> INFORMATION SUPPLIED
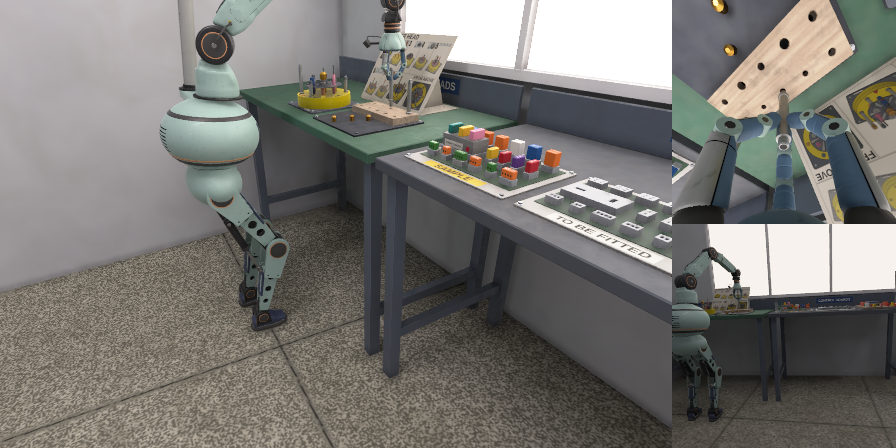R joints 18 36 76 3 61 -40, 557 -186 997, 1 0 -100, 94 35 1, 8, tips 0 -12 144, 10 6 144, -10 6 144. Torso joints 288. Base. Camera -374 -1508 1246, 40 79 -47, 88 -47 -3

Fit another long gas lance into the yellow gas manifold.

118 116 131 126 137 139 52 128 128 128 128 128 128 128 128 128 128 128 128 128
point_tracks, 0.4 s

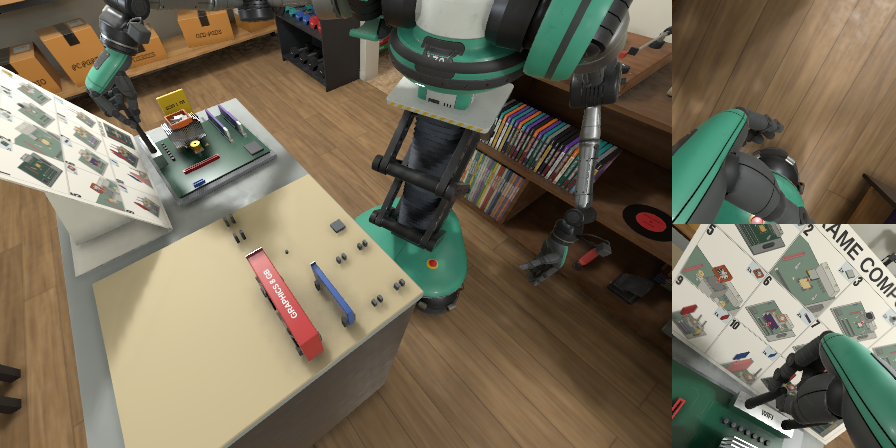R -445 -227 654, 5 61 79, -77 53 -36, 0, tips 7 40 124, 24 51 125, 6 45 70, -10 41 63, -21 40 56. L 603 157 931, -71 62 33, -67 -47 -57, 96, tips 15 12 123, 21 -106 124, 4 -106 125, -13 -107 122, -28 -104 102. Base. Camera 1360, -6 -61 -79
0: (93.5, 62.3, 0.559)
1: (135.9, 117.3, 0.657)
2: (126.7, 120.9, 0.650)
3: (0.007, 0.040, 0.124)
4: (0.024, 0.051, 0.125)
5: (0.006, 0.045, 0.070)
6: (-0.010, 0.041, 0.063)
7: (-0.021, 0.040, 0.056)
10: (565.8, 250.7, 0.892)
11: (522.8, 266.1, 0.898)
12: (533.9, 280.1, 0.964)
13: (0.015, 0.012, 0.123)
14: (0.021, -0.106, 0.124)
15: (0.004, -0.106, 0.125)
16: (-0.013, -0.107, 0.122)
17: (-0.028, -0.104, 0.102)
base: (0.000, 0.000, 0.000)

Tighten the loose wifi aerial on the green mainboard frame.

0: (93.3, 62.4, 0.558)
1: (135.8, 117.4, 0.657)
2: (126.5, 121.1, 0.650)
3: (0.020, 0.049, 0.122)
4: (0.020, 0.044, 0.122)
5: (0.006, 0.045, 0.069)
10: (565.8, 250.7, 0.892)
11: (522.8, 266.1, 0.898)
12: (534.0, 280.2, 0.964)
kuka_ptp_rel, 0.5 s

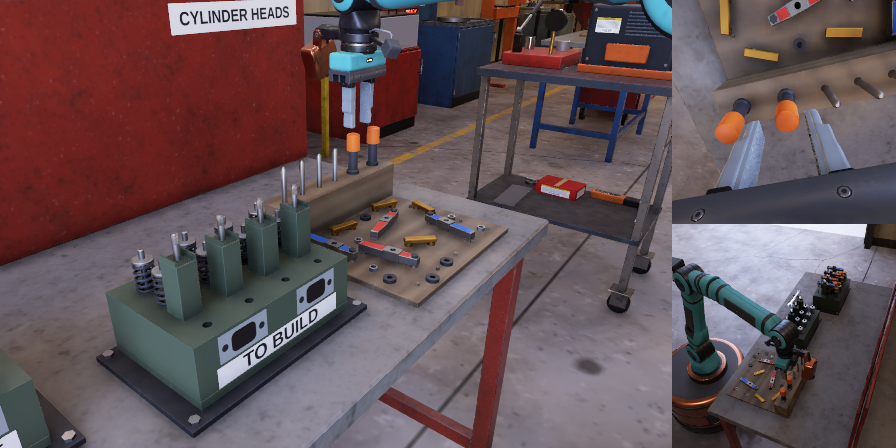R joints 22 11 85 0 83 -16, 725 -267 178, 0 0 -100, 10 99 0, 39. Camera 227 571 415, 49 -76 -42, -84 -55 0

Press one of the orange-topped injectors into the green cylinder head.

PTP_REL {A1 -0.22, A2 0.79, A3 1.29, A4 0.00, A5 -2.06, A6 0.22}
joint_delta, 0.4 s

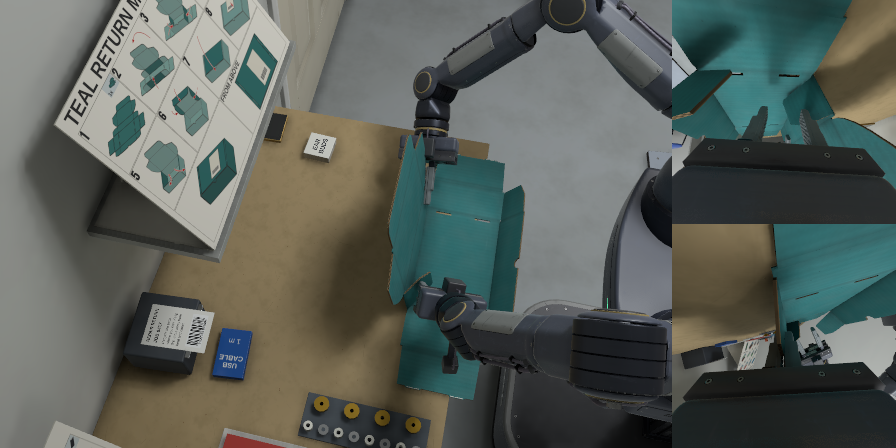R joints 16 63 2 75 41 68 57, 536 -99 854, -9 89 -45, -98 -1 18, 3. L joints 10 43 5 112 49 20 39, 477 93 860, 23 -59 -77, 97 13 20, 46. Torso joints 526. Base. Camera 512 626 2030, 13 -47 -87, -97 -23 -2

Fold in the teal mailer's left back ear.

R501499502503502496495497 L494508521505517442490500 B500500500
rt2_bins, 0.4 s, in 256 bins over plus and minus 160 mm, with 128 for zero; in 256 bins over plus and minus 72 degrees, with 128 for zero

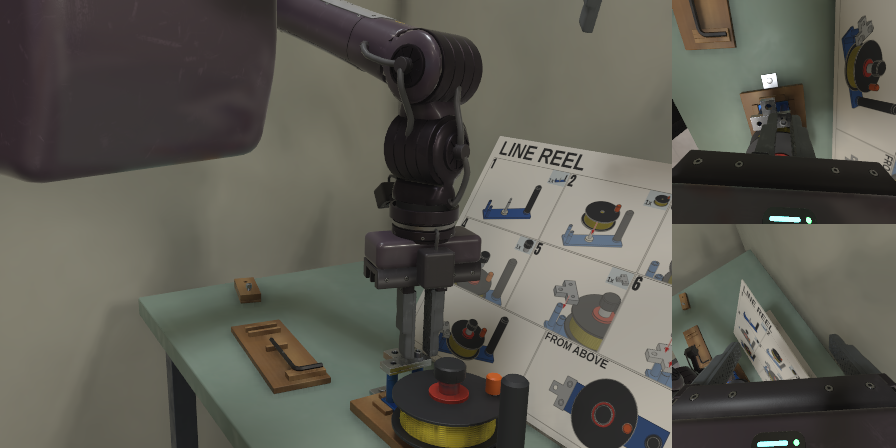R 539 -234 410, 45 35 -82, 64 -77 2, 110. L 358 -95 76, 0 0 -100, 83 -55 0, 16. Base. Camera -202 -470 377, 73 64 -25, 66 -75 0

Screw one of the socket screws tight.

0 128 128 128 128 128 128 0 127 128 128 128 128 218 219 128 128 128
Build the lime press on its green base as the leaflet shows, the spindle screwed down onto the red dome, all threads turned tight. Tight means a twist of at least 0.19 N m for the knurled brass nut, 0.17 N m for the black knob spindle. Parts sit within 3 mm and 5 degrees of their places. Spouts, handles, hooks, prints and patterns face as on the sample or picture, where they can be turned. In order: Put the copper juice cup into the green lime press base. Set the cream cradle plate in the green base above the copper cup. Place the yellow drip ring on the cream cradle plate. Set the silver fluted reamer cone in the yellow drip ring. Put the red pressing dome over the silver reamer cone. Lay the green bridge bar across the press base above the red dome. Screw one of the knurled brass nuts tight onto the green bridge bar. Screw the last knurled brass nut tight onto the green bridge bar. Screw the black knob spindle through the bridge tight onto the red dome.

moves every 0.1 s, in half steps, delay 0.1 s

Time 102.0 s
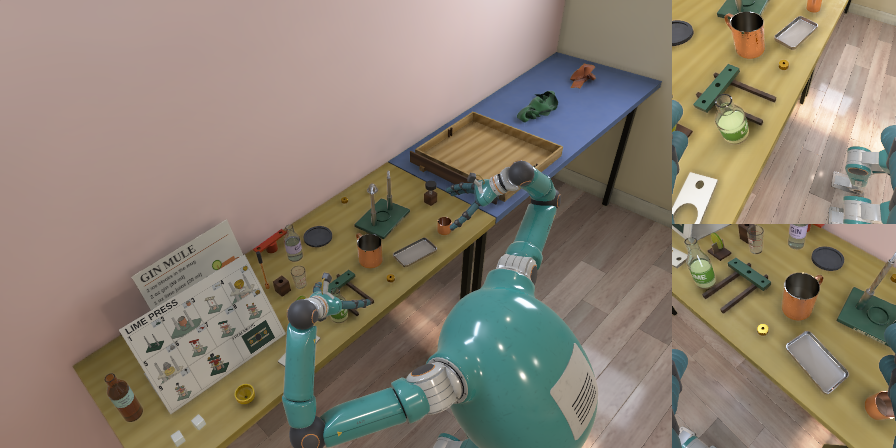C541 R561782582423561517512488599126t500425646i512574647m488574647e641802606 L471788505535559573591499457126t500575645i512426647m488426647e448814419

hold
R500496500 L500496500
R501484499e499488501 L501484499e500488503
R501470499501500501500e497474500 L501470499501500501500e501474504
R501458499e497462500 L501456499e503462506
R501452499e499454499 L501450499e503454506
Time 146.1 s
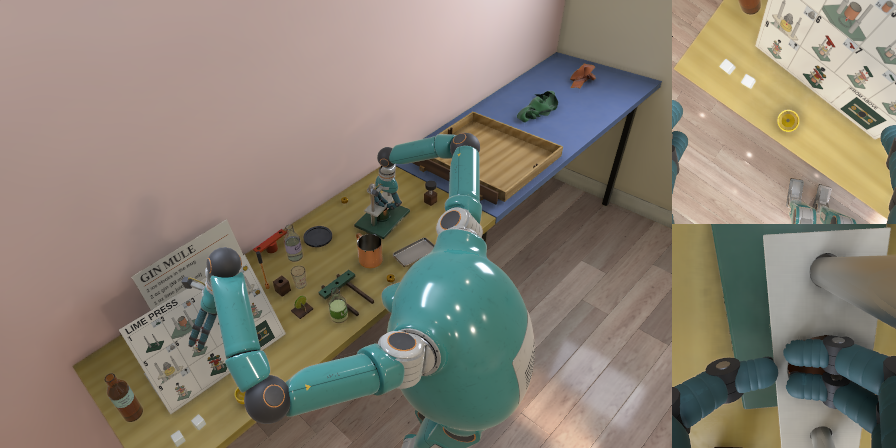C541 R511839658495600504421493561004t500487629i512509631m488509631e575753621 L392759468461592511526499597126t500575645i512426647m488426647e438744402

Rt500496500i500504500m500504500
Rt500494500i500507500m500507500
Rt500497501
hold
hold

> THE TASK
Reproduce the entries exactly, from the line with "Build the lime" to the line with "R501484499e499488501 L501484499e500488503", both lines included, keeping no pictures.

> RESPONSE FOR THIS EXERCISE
Build the lime press on its green base as the leaflet shows, the spindle screwed down onto the red dome, all threads turned tight. Tight means a twist of at least 0.19 N m for the knurled brass nut, 0.17 N m for the black knob spindle. Parts sit within 3 mm and 5 degrees of their places. Spouts, handles, hooks, prints and patterns face as on the sample or picture, where they can be turned. In order: Put the copper juice cup into the green lime press base. Set the cream cradle plate in the green base above the copper cup. Place the yellow drip ring on the cream cradle plate. Set the silver fluted reamer cone in the yellow drip ring. Put the red pressing dome over the silver reamer cone. Lay the green bridge bar across the press base above the red dome. Screw one of the knurled brass nuts tight onto the green bridge bar. Screw the last knurled brass nut tight onto the green bridge bar. Screw the black knob spindle through the bridge tight onto the red dome.

moves every 0.1 s, in half steps, delay 0.1 s

Time 102.0 s
C541 R561782582423561517512488599126t500425646i512574647m488574647e641802606 L471788505535559573591499457126t500575645i512426647m488426647e448814419

hold
R500496500 L500496500
R501484499e499488501 L501484499e500488503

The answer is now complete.